Beauty companies are taking cues from an unlikely outside industry — toys.
As both industries barrel through the all-important holiday season, a growing number of beauty brands are taking marketing, branding and behavioral cues from toys.
“Beauty is becoming toyified, designed to be collected, displayed, customized and loved, not just used. In this space, products aren’t just functional any longer, they’re characters and companions,” said Nick Mowbray, founder of Zuru, the toy company that also incubates beauty brands Monday Haircare, Daise Beauty and more
“Toys are aging up — ‘kidults’ are more obsessed than ever; just look at the rise of Labubu and collectible culture,” he further explained. “Beauty is aging down, borrowing from play, fantasy and childhood nostalgia. The two worlds are meeting in the middle, where joy, emotional connection, and identity matter more than utility.”
In Zuru’s case, “we have multiple brands that speak to this girl at the beginning of her beauty journey,” said Jaimee Lupton, founder of Zuru’s beauty brands. “Daise Beauty, our Gen Zalpha body care and fragrance brand, has seen insane growth and is on track to be a $200 million brand Year One.”
Lupton credits this to the emotional resonance of the products in addition to performance. “Toyification in beauty isn’t about being cute, it’s emotional engineering,” she said. “Gen Alpha wants vibrant, interactive brand worlds that feel playful, rewarding, and theirs. They’re not playing with their mother’s Barbies anymore.”
It’s a marked shift from the aesthetic trends that dominated five years ago, from minimalist packaging (also known as “blanding”) or overly clinical communications to consumers.
“As the world’s gotten more grim and chaotic, beauty has always been in that category that’s not just about holding up in these times, but a moment of self expression,” said Wendy Liebmann, chief executive officer and founder of WSL Strategic Retail. “Look at the amount of color that’s now in the packaging if you walk into Sephora or Ulta.”
2025 was undoubtedly the year of the Gen Alpha beauty brand — take Evereden, Yes Day and Sincerely Yours — but Liebmann thinks the toy trend is age-agnostic. “This is not just a trend for younger people. It’s that sort of collectibles trend for people when it comes to beauty products. I do think that’s where we’re looking for little treats and happy moments, and I think we’ll see more of it.”

Daise products.
Courtesy of Daise
Pointing to star-shaped acne patches or limited-edition lip glosses, “we see this as some of the continuation of this getting beyond not just the ‘blandness’ of it all but our willingness to take things less seriously, even something serious like acne treatments,” Liebmann continued. “If you look at Lego, and all the things Lego has done from a toy perspective, now adults, teenagers, Gen Zs, Millennials are all collecting Lego as decorative items.

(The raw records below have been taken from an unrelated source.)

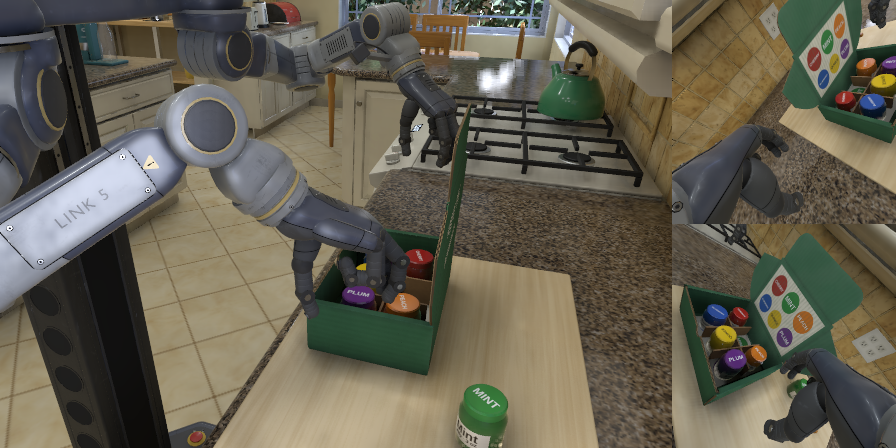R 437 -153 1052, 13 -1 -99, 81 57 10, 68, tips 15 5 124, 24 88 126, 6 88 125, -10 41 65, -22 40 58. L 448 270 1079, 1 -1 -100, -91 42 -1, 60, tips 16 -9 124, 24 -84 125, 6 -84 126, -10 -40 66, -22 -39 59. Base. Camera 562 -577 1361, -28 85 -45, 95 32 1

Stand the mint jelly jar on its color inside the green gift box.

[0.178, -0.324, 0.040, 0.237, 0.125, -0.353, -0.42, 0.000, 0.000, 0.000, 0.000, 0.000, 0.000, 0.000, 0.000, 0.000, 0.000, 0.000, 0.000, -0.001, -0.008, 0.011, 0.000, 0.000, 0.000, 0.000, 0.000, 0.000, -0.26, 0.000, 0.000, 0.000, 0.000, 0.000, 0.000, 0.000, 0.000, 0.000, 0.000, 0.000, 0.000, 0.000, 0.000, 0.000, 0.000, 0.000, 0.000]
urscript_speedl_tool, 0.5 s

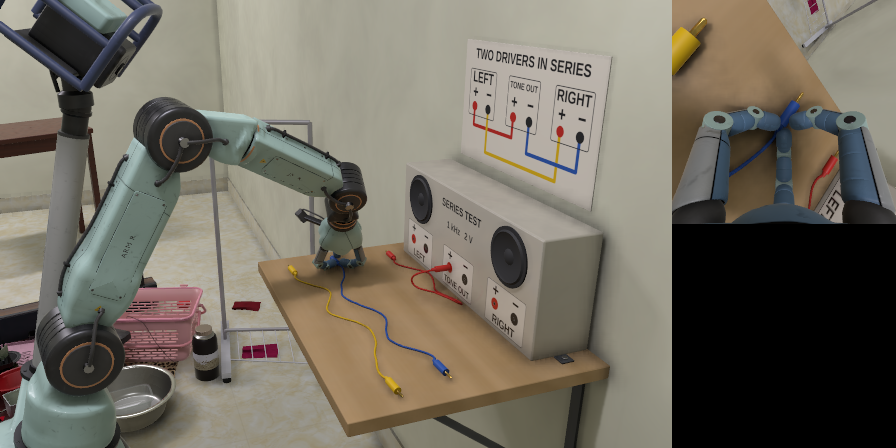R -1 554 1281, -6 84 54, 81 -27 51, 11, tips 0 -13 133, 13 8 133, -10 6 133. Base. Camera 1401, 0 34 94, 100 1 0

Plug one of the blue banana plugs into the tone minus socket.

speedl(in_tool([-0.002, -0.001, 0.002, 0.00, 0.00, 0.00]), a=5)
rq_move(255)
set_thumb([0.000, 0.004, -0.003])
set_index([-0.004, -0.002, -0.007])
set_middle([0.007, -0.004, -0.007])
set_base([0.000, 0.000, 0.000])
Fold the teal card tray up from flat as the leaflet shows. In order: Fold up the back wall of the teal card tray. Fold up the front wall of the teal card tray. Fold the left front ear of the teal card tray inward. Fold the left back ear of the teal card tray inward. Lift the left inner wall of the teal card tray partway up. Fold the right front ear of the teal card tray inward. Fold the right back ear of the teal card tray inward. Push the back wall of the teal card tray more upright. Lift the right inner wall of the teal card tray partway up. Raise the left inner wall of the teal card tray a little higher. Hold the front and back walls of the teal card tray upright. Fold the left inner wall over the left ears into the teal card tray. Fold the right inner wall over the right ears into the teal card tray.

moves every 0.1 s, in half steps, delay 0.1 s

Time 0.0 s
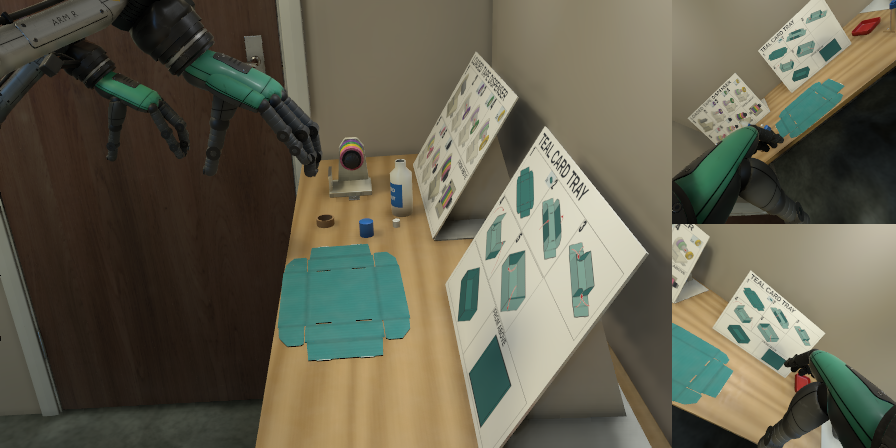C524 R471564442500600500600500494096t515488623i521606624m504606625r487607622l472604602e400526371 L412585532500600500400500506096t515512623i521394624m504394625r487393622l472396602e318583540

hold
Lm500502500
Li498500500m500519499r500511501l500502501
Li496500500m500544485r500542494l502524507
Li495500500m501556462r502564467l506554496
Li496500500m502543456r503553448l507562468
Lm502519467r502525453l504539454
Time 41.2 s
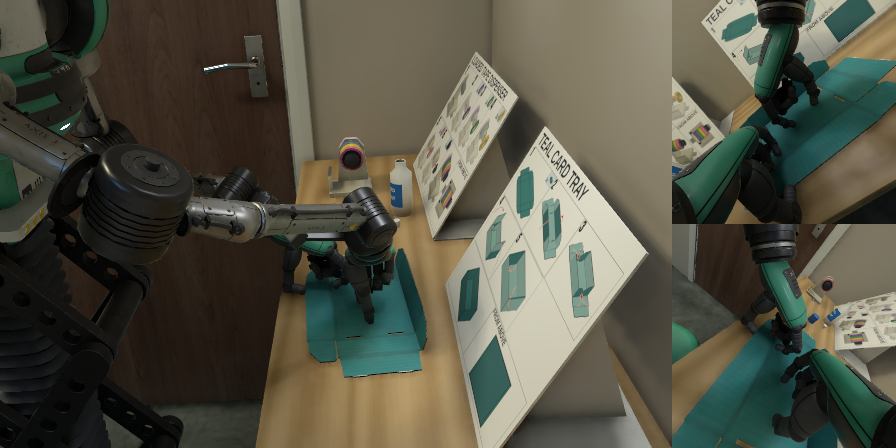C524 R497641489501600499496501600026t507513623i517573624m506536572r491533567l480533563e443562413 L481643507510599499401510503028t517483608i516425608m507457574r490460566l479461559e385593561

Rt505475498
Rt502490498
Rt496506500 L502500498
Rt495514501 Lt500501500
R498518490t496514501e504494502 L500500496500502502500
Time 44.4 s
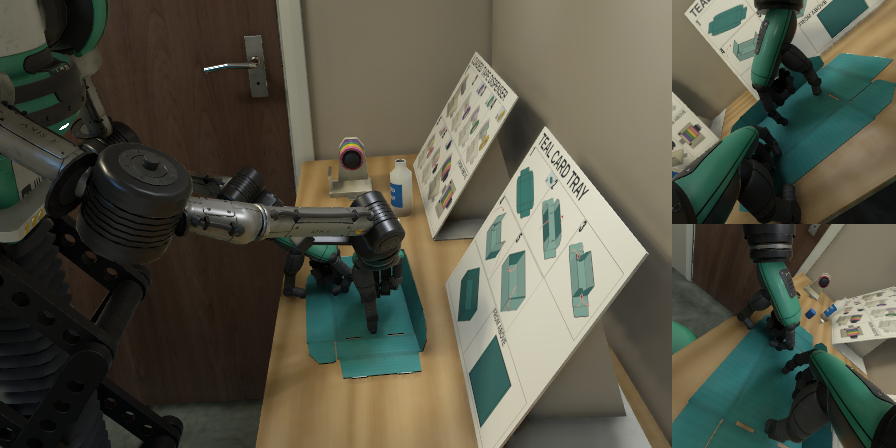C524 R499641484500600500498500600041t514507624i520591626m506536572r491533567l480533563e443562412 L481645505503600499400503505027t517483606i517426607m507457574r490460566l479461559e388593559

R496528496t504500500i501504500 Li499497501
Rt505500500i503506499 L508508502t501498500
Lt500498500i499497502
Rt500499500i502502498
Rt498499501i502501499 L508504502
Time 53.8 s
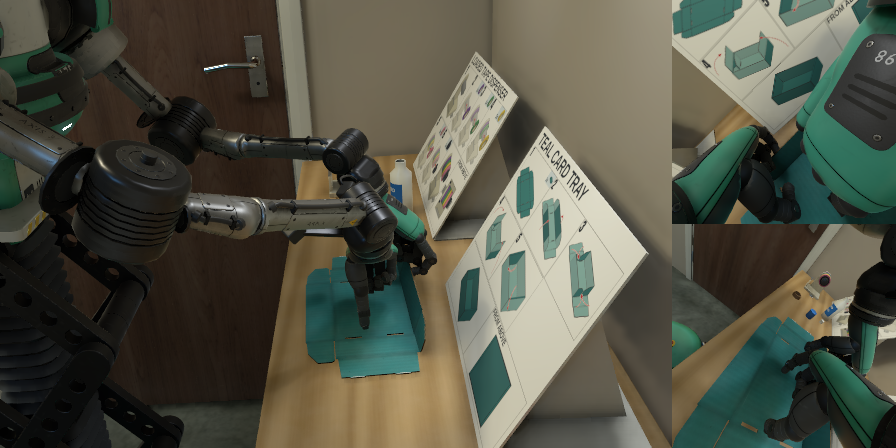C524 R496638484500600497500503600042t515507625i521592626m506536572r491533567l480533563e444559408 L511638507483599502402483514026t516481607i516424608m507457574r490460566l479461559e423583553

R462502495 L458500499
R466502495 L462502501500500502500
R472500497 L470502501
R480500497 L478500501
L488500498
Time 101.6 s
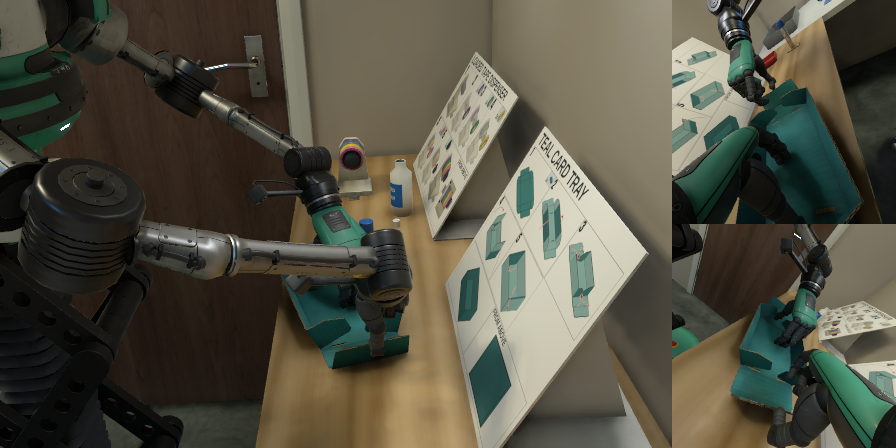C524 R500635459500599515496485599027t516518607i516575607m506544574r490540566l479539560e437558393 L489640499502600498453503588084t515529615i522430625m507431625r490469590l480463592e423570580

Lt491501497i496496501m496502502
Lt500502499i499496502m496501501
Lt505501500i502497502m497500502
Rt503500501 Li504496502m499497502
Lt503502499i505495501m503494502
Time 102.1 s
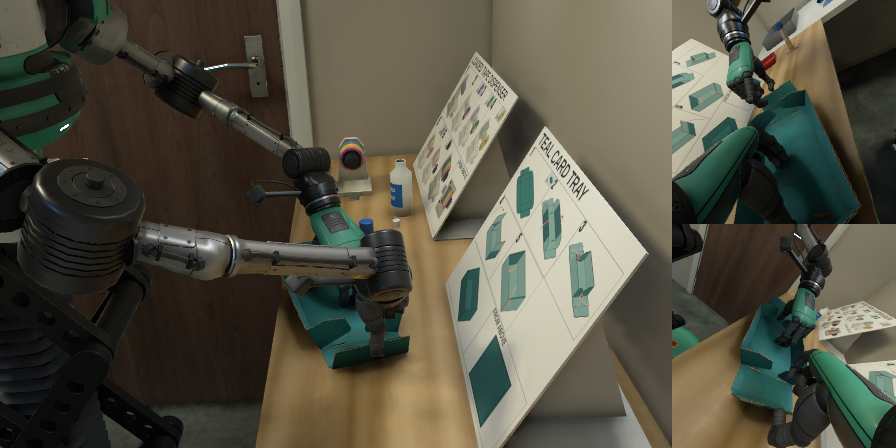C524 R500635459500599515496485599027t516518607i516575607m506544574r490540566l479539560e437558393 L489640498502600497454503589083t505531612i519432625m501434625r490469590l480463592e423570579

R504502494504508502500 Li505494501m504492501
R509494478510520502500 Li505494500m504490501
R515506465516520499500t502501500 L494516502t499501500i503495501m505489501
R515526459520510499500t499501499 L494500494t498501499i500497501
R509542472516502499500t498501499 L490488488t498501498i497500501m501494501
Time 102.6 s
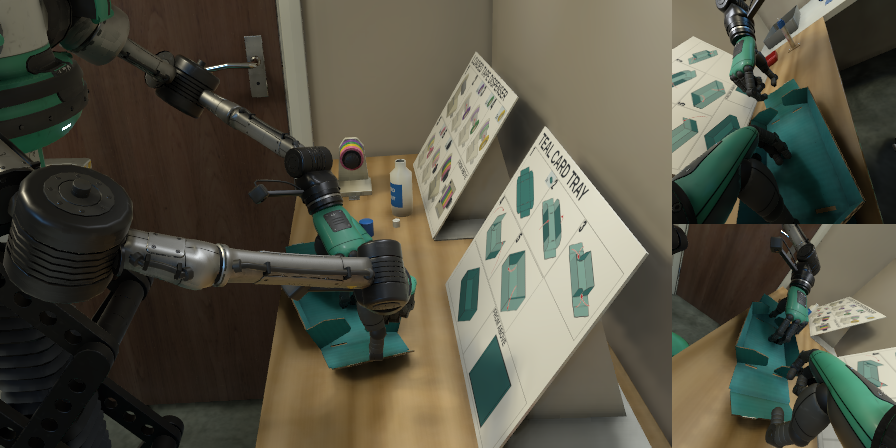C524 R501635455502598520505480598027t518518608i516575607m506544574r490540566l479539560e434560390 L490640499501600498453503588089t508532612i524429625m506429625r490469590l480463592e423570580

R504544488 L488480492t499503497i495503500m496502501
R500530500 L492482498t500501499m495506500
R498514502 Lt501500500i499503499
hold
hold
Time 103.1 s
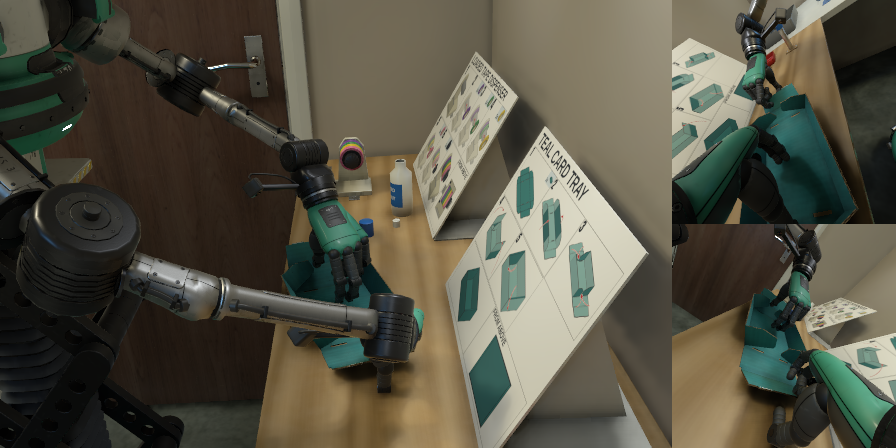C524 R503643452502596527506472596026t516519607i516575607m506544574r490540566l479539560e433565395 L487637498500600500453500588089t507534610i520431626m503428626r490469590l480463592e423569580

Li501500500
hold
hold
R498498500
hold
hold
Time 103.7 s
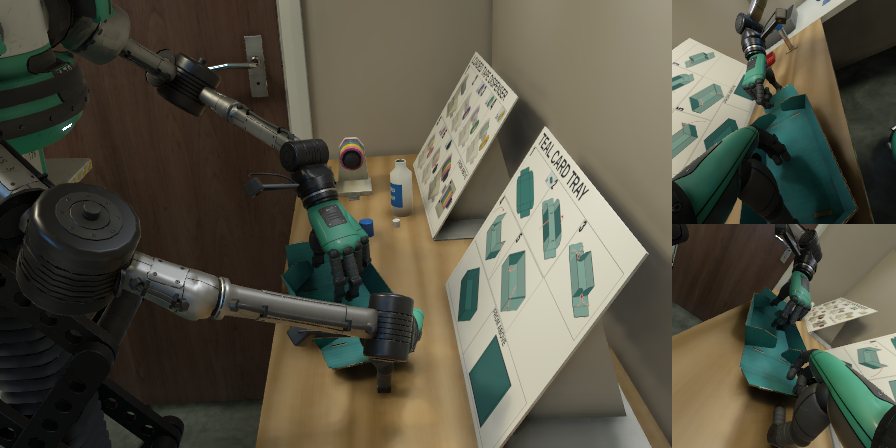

I think that happiness, the use of color, the use of fun packaging and containers, and collectibility are all coming out of this.”
Some categories are better poised to benefit from it than others. “In terms of collectibility in packaging, the fragrance drove that for a long time,” Liebmann said. “We’re seeing companies and brands that are saying, ‘how do we use this seasonally for special packaging, how do we make it more collectible, and how do we bring in a younger generation who are used to collecting Legos and other things?’”
Notewrks, the sister brand of Snif that launched Dec. 4, took pages out of the toy playbook for its launch, to much fanfare. “There’s this natural overlap between both categories,” said Bryan Edwards, cofounder and co-chief executive officer of Snif. “They are inherently playful and unserious. I think there’s also this year for nostalgia in both beauty and toys, and tapping into that is inherently human and childlike.”
In the case of Notewrks, “we designed the fragrances themselves to feel fun and collectible,” Edwards said, “and to tell an effective story. That lends itself to music and to color, and even the more playful notes.”
In terms of the three fragrances’ packaging, “there’s a lot of visual cues in the bottle, and in the packaging that lends themselves to a toy-like experience — bright colors on the bottles, caps that look like radio dials. There’s a magnet in the cap, which is rewarding [to use], and the bottle almost looks like a figurine. All of those things lend to a more playful experience.”
Likening it to the Labubu effect for beauty, “I think we’re just at the beginning of it,” Edwards said. “Internally, we’re calling 2026 the year of the toy. From charms, accessorization and people rhinestoning their bottles, the product itself has become a form of self expression and that’s only going to increase over time.”